Lower-income countries could soon leapfrog high-income countries with AI-enabled health technologies, Novartis Foundation and Microsoft backed report says
Low- and middle-income countries could soon leapfrog high-income countries in their adoption of new AI-enabled technologies in health, suggests a report led by the Novartis Foundation and Microsoft.
Technologies such as mobile phone trading platforms, e-banking, e-commerce, and even blockchain applications have often been adopted faster and more comprehensively in low- and middle-income countries than in high-income countries. Adoption of health technologies is likely to follow the same trend, with digital transformation accelerated by the COVID-19 pandemic, according to the report “Reimagining Global Health through Artificial Intelligence: The Roadmap to AI Maturity”.

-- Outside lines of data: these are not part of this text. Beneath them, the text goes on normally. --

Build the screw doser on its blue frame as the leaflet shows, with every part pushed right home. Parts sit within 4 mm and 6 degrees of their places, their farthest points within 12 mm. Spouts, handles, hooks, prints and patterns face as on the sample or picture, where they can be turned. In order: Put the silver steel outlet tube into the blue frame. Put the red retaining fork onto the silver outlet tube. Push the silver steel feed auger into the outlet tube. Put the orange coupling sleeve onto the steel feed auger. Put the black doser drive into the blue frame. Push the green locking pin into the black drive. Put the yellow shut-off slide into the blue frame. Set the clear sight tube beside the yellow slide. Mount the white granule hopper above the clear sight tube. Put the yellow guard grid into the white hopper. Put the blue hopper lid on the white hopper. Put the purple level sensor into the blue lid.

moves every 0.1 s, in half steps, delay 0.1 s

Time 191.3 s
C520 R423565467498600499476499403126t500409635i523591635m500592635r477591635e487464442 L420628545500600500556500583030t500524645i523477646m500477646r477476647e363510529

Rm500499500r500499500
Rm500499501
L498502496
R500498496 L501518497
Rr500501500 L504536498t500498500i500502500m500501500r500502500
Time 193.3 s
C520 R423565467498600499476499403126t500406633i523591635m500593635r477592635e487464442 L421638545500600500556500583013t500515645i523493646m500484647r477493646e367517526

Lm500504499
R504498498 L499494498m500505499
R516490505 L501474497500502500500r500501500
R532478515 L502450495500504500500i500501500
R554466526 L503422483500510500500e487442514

“Many countries are ill-prepared to address a new emerging disease such as COVID-19 in addition to the existing burden of infectious diseases and the ever-increasing tide of chronic diseases. Digital technology and AI are essential enablers to re-engineer health systems from being reactive to proactive, predictive, and even preventive,” said Dr. Ann Aerts, head of the Novartis Foundation and co-chair of the Broadband Commission Working Group on Digital and AI in Health, which wrote the report. The Commission was established in 2010 by the International Telecommunication Union and UNESCO to expand broadband access to accelerate progress towards national and international development targets.